Afterwards they spent some time in Cafe Gambrinus, trying to sum up their impressions.
‘Not much in the way of lines to follow up yet,’ said Reinhart. ‘Or what do you think? Damn and blast.’
‘No, not a lot,’ said Moreno. ‘Although it does seem as if he had a date with his murderer out at Dikken. Even if he didn’t really know what was going to happen. The odd thing is that he sat in the restaurant by himself, waiting. Assuming we can trust what Jung and Rooth say, that is. That could suggest that the person he was waiting for didn’t turn up according to plan.’
‘Possibly,’ said Reinhart ‘But it could have happened much more straightforwardly, we mustn’t forget that.’
‘What do you mean?’ said Moreno, taking a sip of her mulled wine.
‘A no-frills robbery,’ said Reinhart. ‘A junkie with a hammer who thought he could do with a bit of cash. The victim’s pockets were emptied, even his fags and keys were nicked – that ought to tell us something.’
Moreno nodded.
‘Do you think that’s what happened?’ she asked.
‘Maybe, maybe not,’ said Reinhart. ‘Besides, it doesn’t need to have been the same person – the one who killed him and the one who went through his pockets, that is.
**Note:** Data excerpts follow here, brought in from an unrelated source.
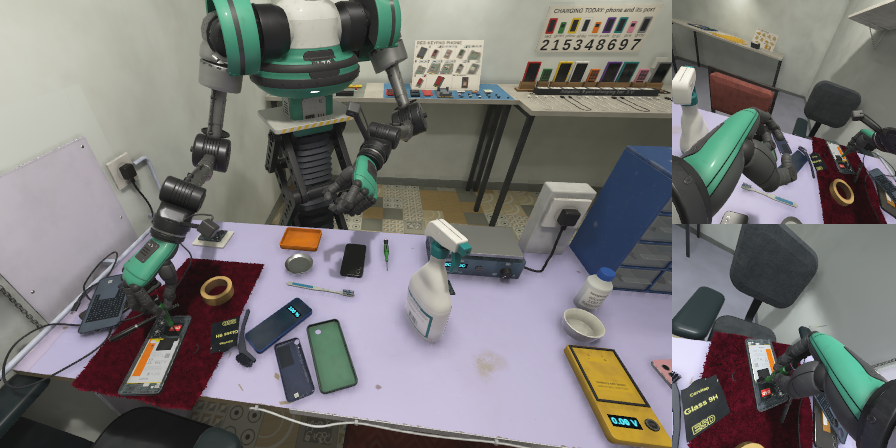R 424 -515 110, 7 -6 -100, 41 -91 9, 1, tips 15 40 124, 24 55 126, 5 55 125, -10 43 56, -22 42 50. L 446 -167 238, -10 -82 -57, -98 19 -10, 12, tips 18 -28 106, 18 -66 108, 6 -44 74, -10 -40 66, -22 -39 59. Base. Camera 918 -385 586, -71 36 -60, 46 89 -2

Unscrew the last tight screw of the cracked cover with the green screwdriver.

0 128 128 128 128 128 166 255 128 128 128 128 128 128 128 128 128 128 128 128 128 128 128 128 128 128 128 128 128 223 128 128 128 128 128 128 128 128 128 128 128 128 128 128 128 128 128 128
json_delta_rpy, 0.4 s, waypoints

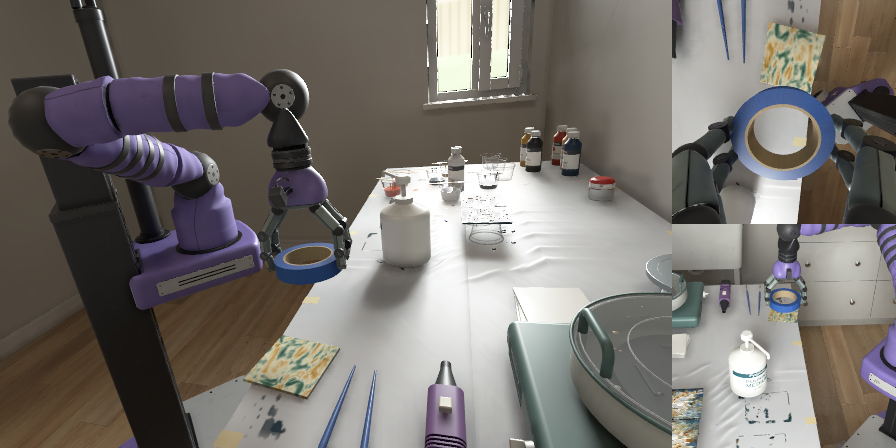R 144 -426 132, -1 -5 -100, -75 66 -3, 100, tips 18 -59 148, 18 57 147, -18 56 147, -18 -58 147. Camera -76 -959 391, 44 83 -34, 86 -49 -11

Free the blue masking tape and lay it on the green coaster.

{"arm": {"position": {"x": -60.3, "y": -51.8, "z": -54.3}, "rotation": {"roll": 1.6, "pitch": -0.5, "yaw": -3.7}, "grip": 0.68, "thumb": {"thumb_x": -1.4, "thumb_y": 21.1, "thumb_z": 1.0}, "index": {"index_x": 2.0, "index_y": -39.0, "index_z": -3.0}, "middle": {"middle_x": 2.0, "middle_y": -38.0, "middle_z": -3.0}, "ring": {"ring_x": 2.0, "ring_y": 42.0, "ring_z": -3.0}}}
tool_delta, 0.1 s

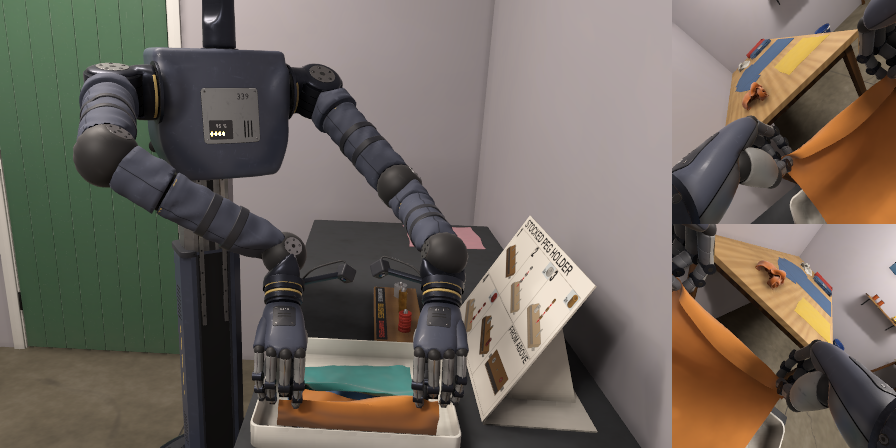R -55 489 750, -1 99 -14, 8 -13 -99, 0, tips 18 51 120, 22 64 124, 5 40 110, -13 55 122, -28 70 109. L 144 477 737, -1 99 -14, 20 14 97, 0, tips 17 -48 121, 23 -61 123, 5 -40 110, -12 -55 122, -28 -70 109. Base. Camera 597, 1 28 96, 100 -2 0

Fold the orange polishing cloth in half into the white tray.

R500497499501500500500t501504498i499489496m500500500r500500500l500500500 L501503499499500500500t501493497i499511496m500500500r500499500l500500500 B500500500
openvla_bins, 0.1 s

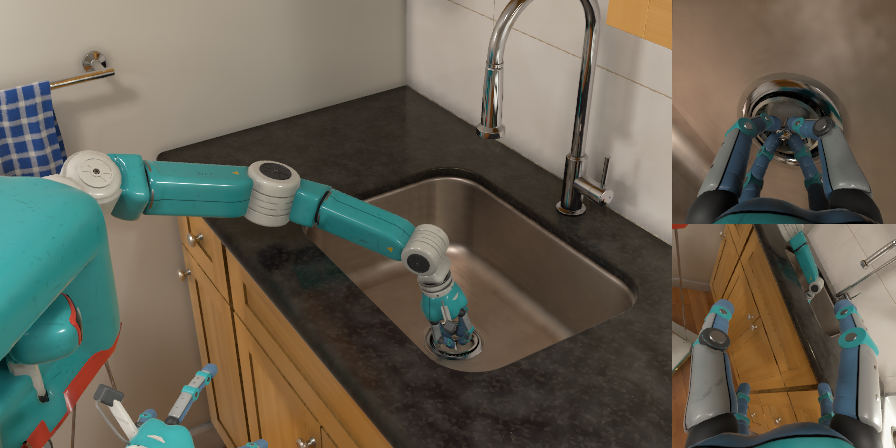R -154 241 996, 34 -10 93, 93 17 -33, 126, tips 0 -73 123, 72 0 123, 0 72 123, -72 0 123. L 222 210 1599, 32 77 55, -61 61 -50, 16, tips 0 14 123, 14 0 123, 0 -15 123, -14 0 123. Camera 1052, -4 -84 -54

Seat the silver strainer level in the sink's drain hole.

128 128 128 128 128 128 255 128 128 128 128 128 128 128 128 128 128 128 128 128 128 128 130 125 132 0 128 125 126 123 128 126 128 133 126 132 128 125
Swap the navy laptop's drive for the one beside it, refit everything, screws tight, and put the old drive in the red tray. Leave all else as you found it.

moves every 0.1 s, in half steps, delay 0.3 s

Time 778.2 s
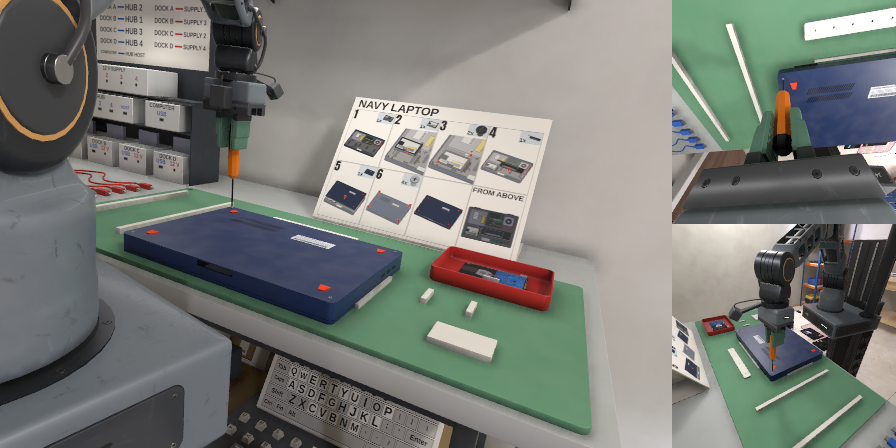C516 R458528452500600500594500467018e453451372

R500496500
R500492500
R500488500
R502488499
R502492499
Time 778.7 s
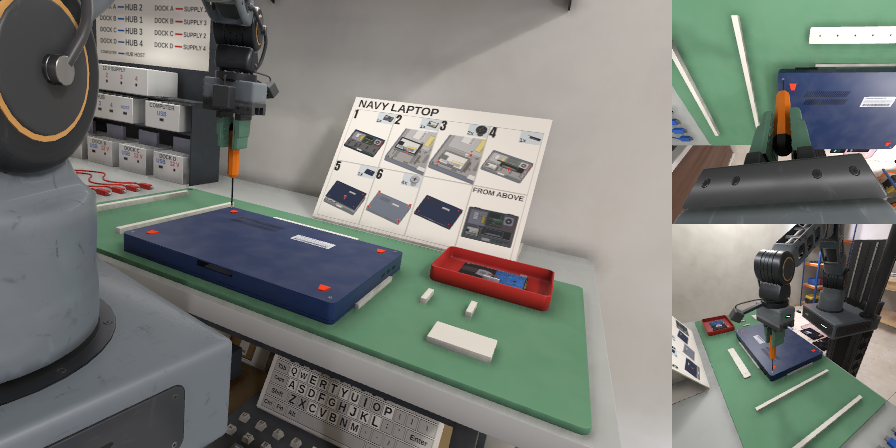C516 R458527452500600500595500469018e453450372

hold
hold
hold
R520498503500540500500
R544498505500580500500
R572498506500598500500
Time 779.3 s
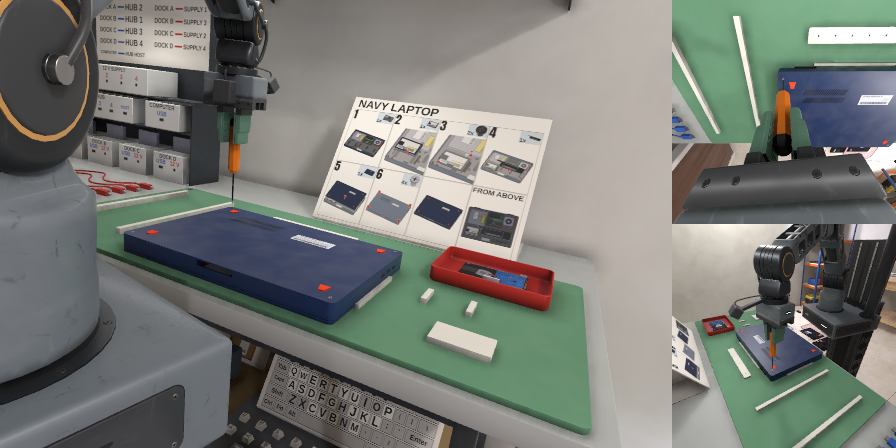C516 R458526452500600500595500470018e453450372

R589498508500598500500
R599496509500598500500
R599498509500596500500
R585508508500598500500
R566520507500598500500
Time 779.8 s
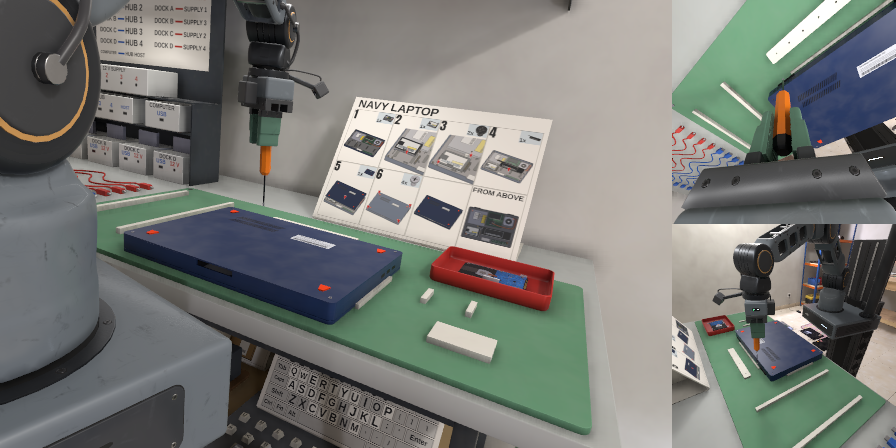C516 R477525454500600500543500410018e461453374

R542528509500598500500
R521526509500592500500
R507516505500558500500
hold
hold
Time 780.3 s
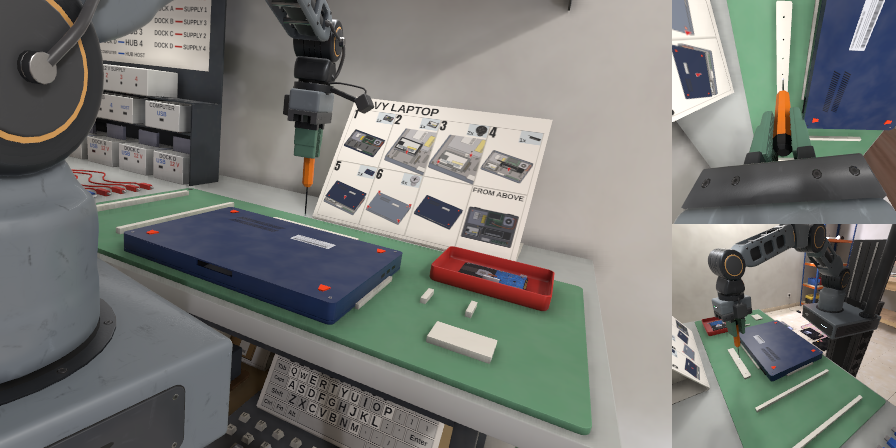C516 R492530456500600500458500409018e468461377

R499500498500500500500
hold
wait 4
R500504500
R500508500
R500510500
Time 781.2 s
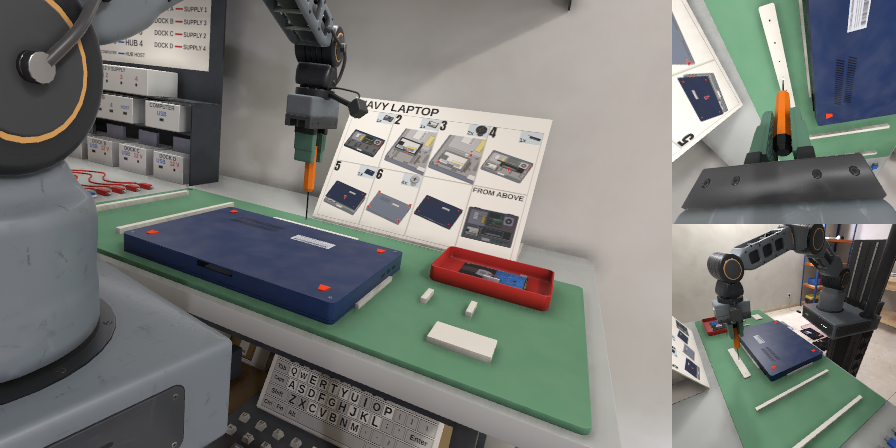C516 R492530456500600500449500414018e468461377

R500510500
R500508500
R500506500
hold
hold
The character who rang to report finding the body didn’t exactly give the impression of being a blue-eyed innocent, did he?’
‘Hardly,’ said Moreno. ‘But in any case, I’m inclined to think it wasn’t just a case of a mugging that went wrong. I reckon there’s more to it than that – but whether or not I think that because of who the victim was, I don’t know . . . I suppose it’s a bit warped to think along those lines.’
‘A lot of thinking is warped when you look closely at it,’ said Reinhart. ‘Intuition and prejudice smell pretty much alike in fact. But we can start off with this, no matter what.’
He took out the well-thumbed address book Marlene Frey had lent them – on condition they returned it as soon as they had copied it.